① UCCISIONE DI ANIMALI (art. 544-bis)
→ per crudeltà o senza necessità;
→ delitto a forma libera, anche in forma omissiva;

② MALTRATTAMENTO DI ANIMALI (art. 544-ter)


→ per crudeltà o senza necessità;
→ delitto di evento (“cagiona la lesione”) a forma libera;
→ aggravante: morte (non voluta);

③ SPETTACOLI O MANIFESTAZIONI VIETATI (art. 544-quater)


→ sevizie o strazio per gli animali
→ non trova applicazione rispetto a manifestazioni storiche o culturali autorizzate (es. Palio di Siena);

④ DIVIETO DI COMBATTIMENTI TRA ANIMALI (art. 544-quinquies)

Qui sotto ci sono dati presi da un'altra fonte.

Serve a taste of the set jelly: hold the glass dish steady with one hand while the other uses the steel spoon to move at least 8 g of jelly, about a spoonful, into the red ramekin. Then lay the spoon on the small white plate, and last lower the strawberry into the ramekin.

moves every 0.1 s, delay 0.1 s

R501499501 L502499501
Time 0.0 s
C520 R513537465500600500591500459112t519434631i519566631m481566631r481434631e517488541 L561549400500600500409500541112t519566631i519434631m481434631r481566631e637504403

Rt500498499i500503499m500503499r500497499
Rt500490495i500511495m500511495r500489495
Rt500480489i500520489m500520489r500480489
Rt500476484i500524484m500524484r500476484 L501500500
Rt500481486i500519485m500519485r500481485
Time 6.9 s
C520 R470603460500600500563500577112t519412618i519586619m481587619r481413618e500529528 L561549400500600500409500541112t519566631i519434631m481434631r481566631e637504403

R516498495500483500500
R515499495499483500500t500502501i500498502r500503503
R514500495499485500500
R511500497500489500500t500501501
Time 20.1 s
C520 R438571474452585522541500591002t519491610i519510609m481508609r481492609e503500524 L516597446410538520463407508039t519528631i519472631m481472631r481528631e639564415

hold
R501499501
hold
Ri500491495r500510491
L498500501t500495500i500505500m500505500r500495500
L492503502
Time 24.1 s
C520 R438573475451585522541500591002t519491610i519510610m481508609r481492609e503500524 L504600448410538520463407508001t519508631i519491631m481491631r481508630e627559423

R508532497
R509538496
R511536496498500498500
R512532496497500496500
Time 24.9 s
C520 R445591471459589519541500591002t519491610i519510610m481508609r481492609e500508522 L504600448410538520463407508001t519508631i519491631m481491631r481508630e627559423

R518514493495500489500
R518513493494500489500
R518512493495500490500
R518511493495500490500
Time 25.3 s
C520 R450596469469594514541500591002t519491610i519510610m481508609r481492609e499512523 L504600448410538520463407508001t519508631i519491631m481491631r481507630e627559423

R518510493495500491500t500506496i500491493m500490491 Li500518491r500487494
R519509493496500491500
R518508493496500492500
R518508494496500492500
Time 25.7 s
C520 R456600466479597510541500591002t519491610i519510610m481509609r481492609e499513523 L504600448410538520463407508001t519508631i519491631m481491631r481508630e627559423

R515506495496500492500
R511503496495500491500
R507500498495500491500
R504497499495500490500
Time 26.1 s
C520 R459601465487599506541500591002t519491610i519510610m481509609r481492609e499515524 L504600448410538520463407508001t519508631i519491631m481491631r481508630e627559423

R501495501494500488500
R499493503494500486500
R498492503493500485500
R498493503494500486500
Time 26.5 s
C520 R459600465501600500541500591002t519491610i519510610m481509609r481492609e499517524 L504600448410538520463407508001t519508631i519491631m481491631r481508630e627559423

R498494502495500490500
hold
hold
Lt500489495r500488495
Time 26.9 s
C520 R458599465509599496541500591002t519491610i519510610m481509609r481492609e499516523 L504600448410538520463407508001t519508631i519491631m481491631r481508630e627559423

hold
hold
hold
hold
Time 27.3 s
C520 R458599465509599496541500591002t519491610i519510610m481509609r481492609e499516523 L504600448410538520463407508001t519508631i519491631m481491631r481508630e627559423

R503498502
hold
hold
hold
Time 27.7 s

Il rinvio alla fonte regionale dimostra la relatività anche geografica del sentimento per gli animali: ciò che
costituisce reato in determinati luoghi è lecito in altri.

La tutela penale degli animali, incentrata sui delitti sopracitati, consta di due ulteriori contravvenzioni:
 ABBANDONO DI ANIMALI e DETENZIONE ILLEGITTIMA (art. 727 c. 1-2);
 UCCISIONE, CATTURA E DETENZIONE DI SPECIE ANIMALI SELVATICHE PROTETTE (art. 727-bis).

Da sottolineare il fatto che il bene giuridico tutelato non è un “interesse animale in sè”, bensì il sentimento di
compassione che gli umani provano per gli animali.